Inhibition of the lncRNA 585189 prevents podocyte injury and mitochondria dysfunction by promoting hnRNP A1 and SIRT1 in diabetic nephropathy

Abstract Podocyte damage is a crucial cause for diabetic nephropathy and end-stage renal disease. Moreover, mitochondria play an indispensable role in diabetic nephropathy and high glucose-associated podocyte damage. Through RNA sequencing, we firstly discovered that long non-coding RNA (lncRNA) ENST00000585189.1 (lncRNA 585189), was up-regulated in the plasma of patients diagnosed with DN, accompanied with higher albumin/creatinine ratios. Additionally, RNA-FISH in the tissues and immortalized human podocytes identified that the variation of lncRNA 585189 was mainly located in podocytes.
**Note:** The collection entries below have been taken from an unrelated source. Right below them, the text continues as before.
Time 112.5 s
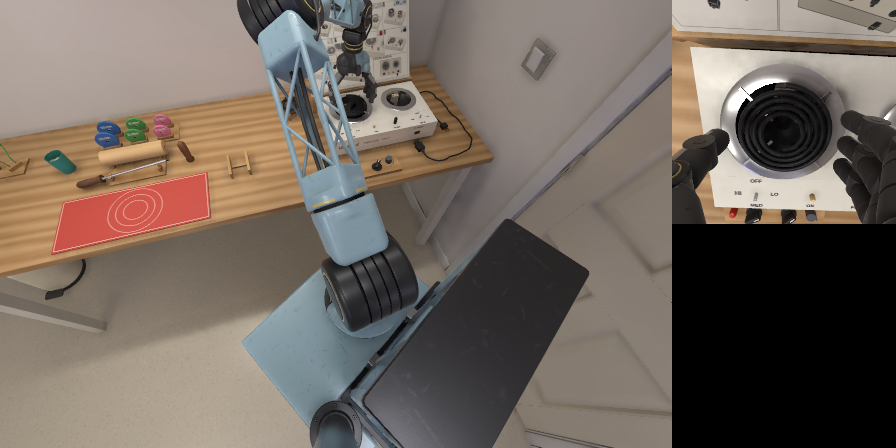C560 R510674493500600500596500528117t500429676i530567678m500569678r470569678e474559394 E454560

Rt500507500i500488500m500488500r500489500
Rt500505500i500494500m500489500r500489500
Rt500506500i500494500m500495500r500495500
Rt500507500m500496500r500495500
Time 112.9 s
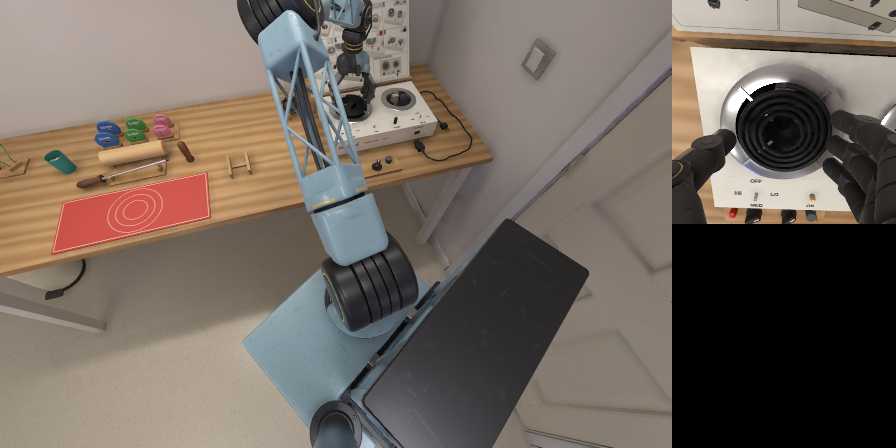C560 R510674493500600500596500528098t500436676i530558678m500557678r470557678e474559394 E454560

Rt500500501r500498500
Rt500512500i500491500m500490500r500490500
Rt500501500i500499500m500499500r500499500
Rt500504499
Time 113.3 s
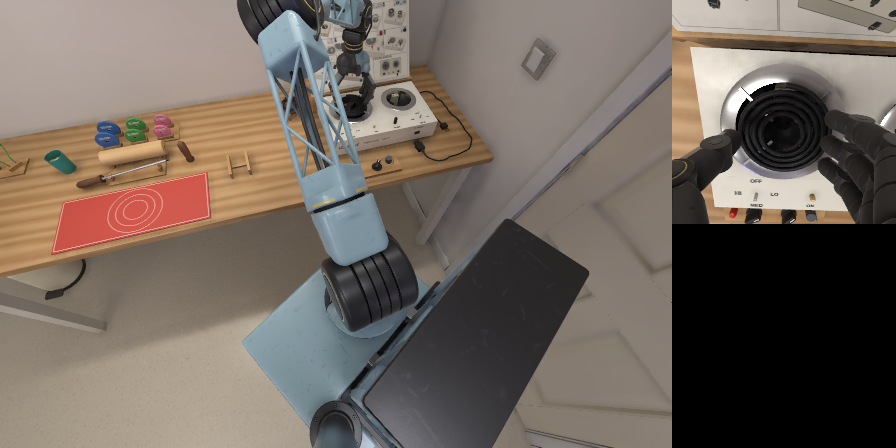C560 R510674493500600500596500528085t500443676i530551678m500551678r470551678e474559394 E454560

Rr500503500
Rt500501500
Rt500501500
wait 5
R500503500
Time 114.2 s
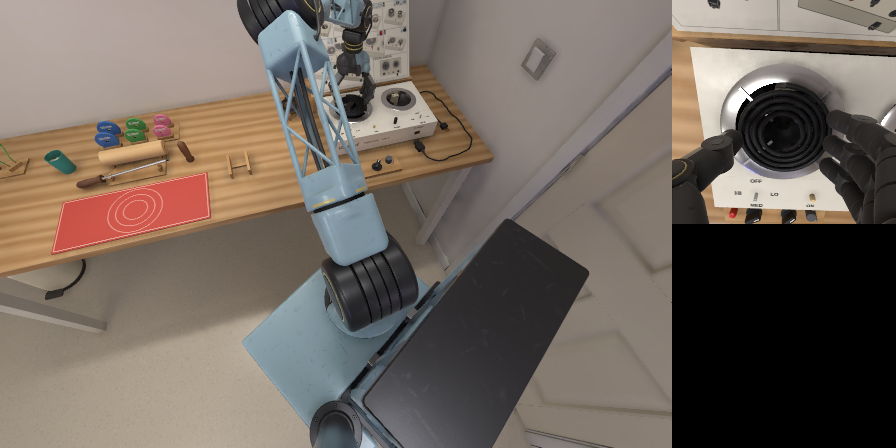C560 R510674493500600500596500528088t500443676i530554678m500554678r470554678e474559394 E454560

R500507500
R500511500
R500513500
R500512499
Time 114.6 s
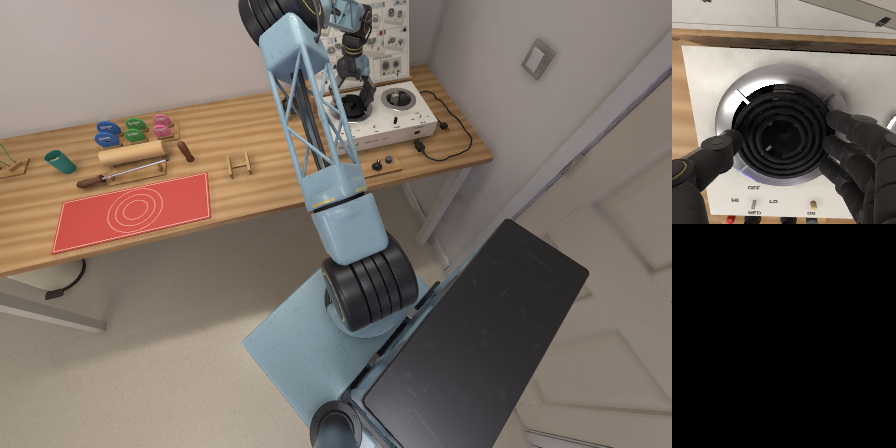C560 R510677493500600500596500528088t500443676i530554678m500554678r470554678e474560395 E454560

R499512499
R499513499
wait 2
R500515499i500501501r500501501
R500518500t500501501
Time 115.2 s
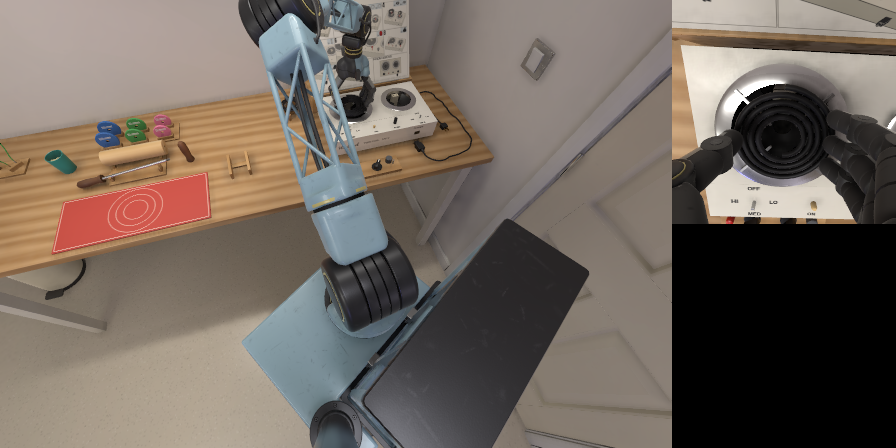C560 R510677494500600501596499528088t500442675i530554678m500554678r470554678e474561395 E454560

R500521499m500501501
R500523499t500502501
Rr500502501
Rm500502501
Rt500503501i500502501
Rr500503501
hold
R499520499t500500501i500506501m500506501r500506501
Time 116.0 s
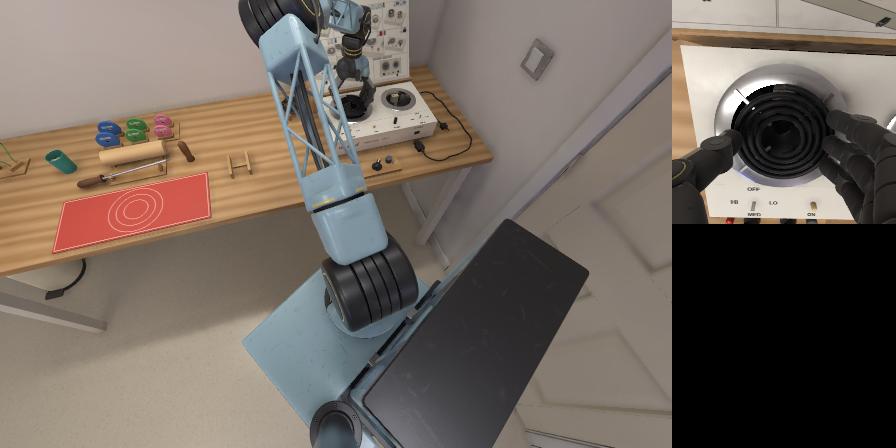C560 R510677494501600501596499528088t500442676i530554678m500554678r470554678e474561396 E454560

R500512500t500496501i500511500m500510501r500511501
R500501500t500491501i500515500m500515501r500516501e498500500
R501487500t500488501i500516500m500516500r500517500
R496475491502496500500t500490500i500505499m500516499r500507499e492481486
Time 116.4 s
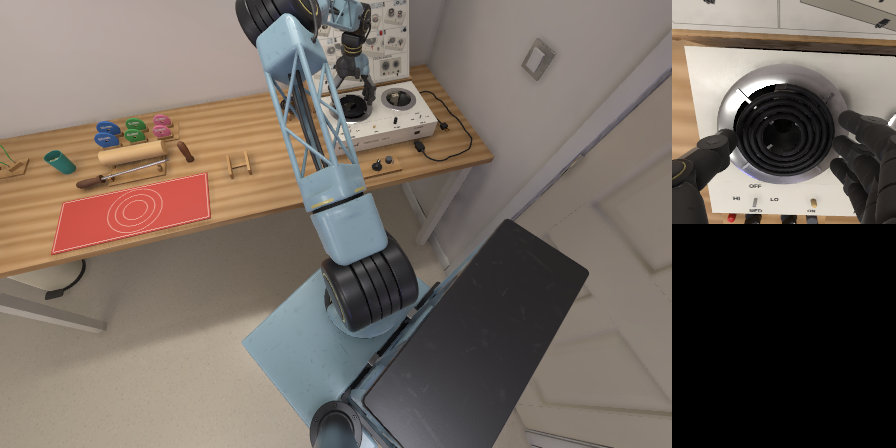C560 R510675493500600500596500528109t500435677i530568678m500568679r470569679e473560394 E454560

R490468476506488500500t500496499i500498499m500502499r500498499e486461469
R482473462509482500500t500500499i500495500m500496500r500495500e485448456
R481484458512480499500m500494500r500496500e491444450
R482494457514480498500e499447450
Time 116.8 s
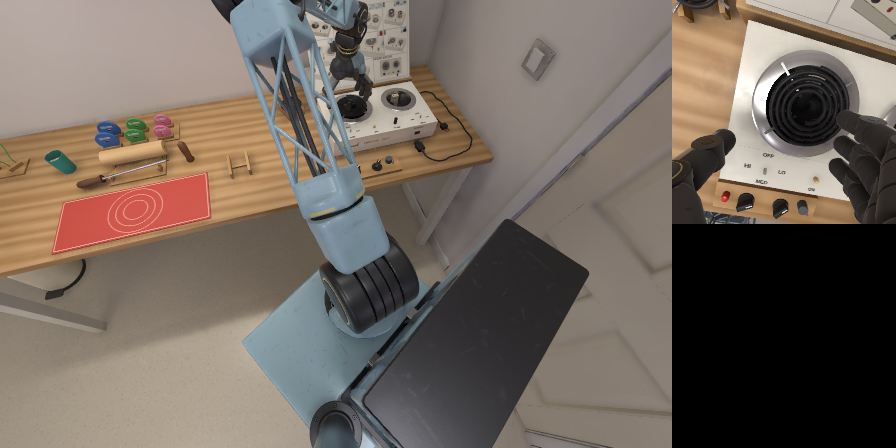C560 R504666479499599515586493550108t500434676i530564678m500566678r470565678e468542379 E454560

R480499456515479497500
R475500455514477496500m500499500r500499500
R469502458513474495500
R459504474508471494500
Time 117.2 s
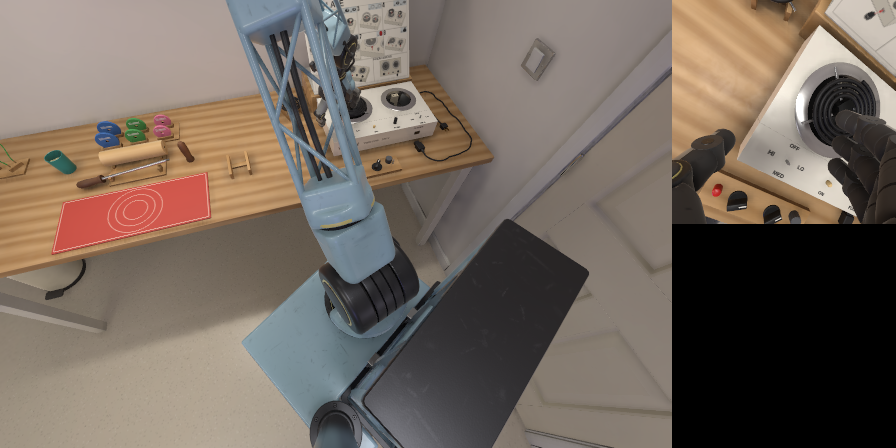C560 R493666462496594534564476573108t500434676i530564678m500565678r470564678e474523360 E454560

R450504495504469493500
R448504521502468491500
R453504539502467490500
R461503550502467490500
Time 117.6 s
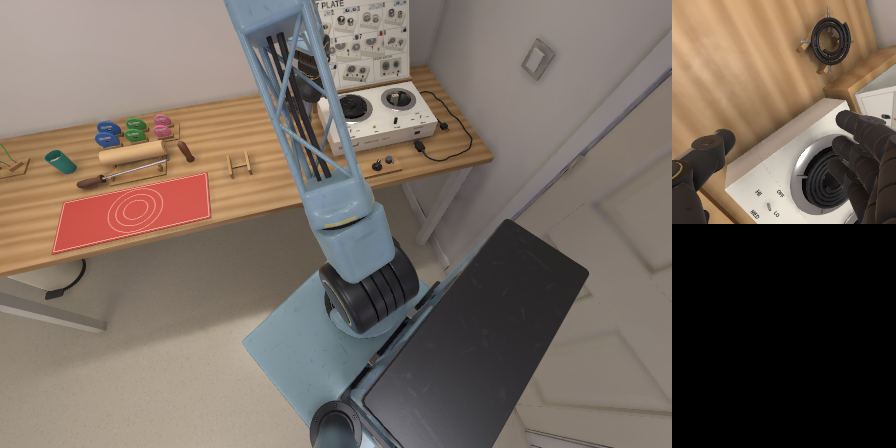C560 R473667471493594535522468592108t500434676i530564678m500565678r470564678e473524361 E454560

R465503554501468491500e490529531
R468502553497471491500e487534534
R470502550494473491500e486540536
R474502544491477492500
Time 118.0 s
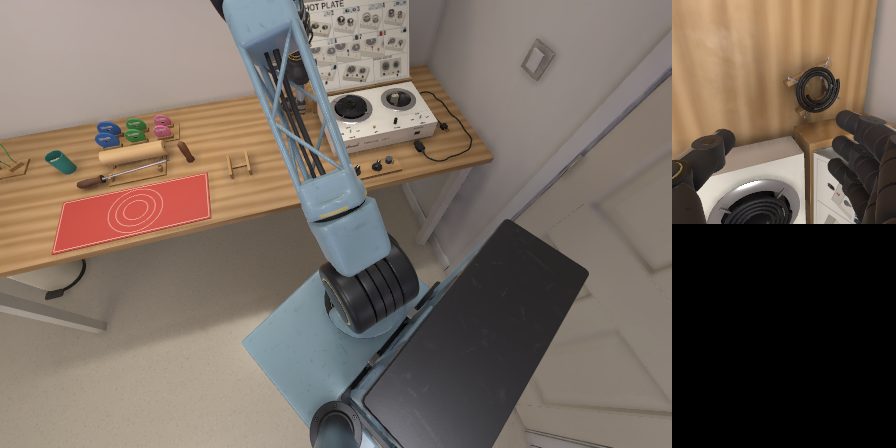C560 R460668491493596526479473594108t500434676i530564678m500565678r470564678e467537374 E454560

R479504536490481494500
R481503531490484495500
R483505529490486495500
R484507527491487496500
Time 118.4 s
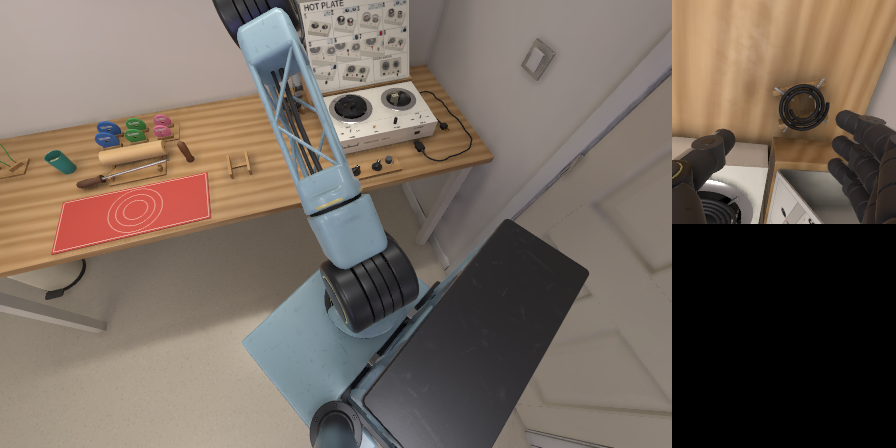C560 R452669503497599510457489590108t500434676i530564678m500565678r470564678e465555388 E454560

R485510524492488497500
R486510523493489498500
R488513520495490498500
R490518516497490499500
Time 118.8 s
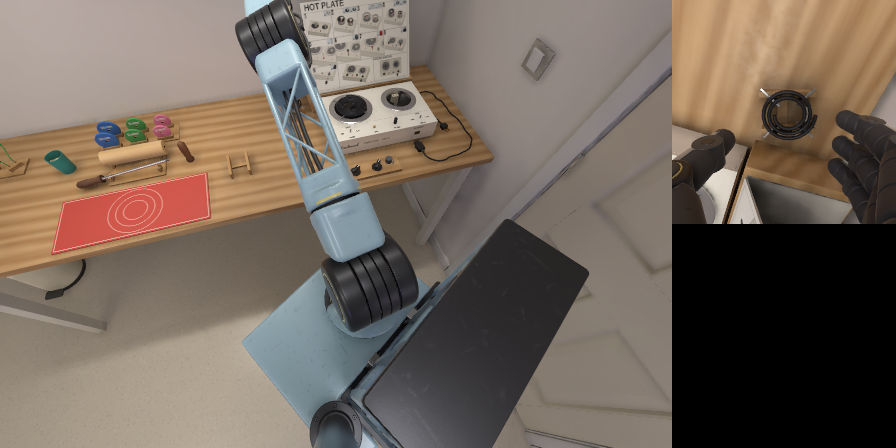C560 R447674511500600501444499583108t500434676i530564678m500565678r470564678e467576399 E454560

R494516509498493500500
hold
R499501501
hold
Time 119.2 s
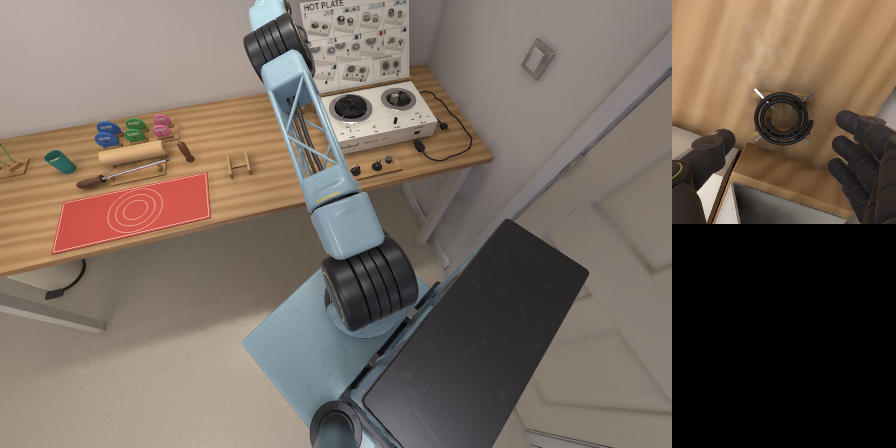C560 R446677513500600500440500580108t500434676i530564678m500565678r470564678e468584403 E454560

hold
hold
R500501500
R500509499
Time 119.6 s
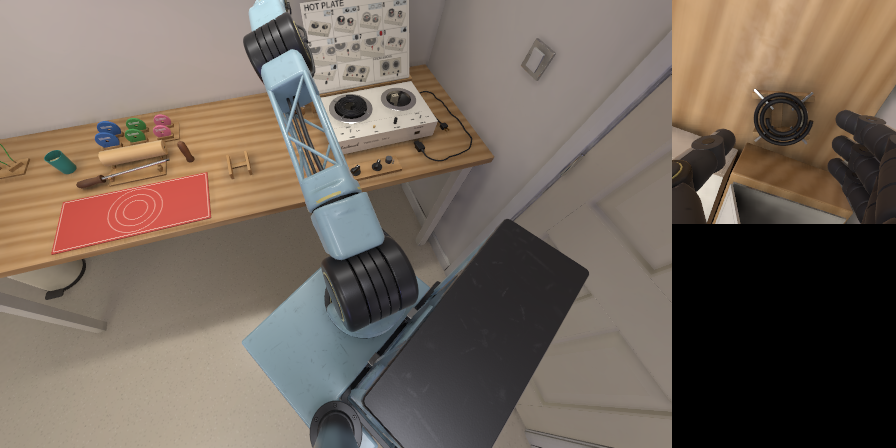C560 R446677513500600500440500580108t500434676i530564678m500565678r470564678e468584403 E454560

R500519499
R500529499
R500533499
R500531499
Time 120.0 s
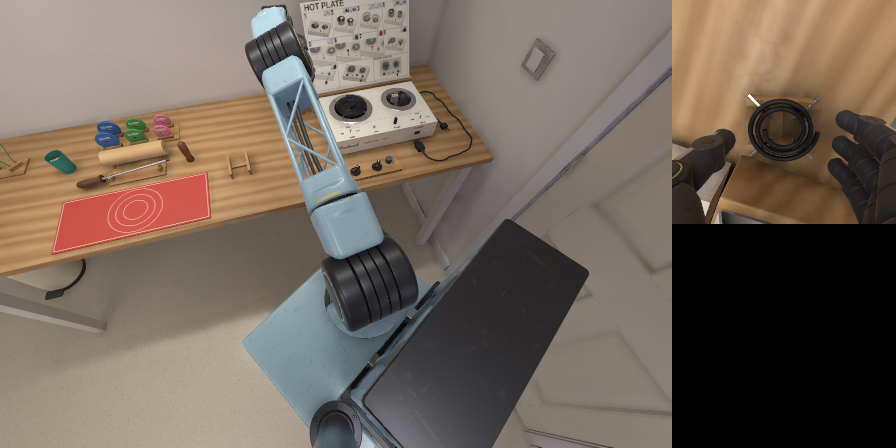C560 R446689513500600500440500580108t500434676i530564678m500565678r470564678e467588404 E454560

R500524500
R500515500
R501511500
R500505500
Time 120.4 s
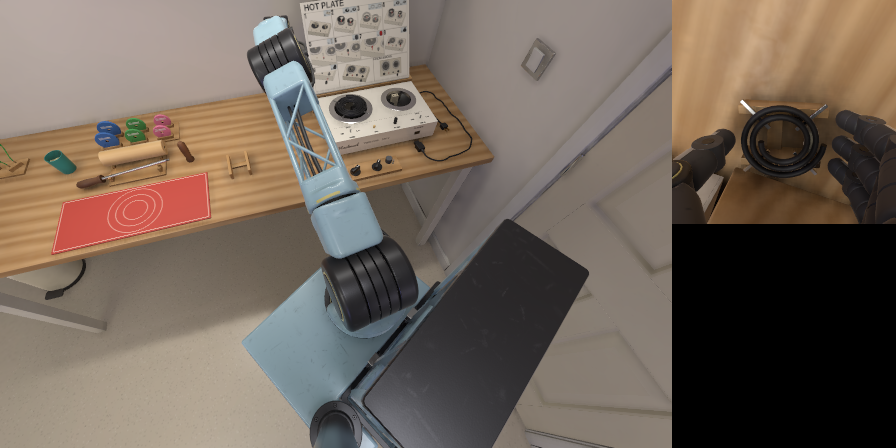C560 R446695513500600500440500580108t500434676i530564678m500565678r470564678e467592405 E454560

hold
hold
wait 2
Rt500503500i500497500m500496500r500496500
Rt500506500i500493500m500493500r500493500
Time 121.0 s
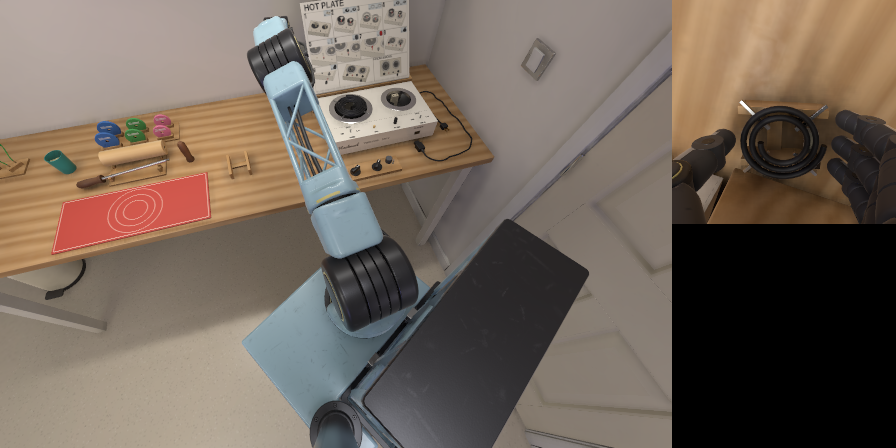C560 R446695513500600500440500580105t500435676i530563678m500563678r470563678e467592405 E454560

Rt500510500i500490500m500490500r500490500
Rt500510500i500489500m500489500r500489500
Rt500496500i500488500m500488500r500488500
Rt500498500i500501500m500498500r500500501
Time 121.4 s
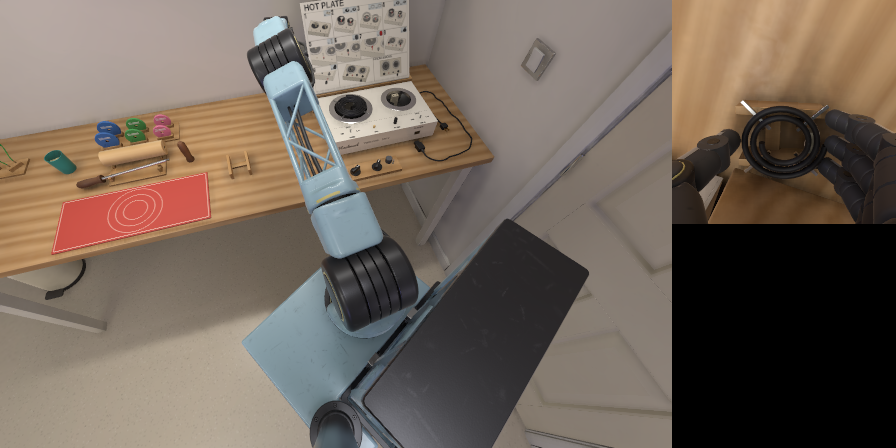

In podocytes under the high glucose condition, we found that the silence of lncRNA 585189 expression not only decreased the production of ROS, rescued mitochondrial morphology and the alteration of the mitochondrial membrane potential, but also restored the podocyte damage, reversing the aberrant expression of ZO-1 and Desmin. Through bioinformatics analysis, lncRNA 585189 was predicted to combined with hnRNP A1 at the nt224 motif, which was demonstrated by RIP, pull-down and EMSA. Meanwhile, under high glucose condition, declined hnRNP A1 can be rescued by repressing lncRNA 585189. With the treatment of cloheximide (CHX) and MG-132, we also verified that lncRNA 585189 depressed the stability of hnRNPA1. Intriguingly, hnRNP A1 oppositely promoted the expression of lncRNA 585189. Moreover, RIP, pull-down, co-IP and actinomycin D (ActD) verified that hnRNP A1 simultaneously bound with the mRNA and protein of SIRT1 and promote the stability of SIRT1. Besides, lncRNA 585189 repressed SIRT1 via hnRNPA1, impeding SIRT1 recuperating mitochondrial abnormity and podocyte damage induced by high glucose. Collectively, our findings revealed that lncRNA 585189 combined with hnRNPA1 at nt224 and depressed the expression of hnRNP A1 and subsequently decreased SIRT1 in transcriptional and translational level, leading to mitochondria dysfunction and podocyte injury in DN.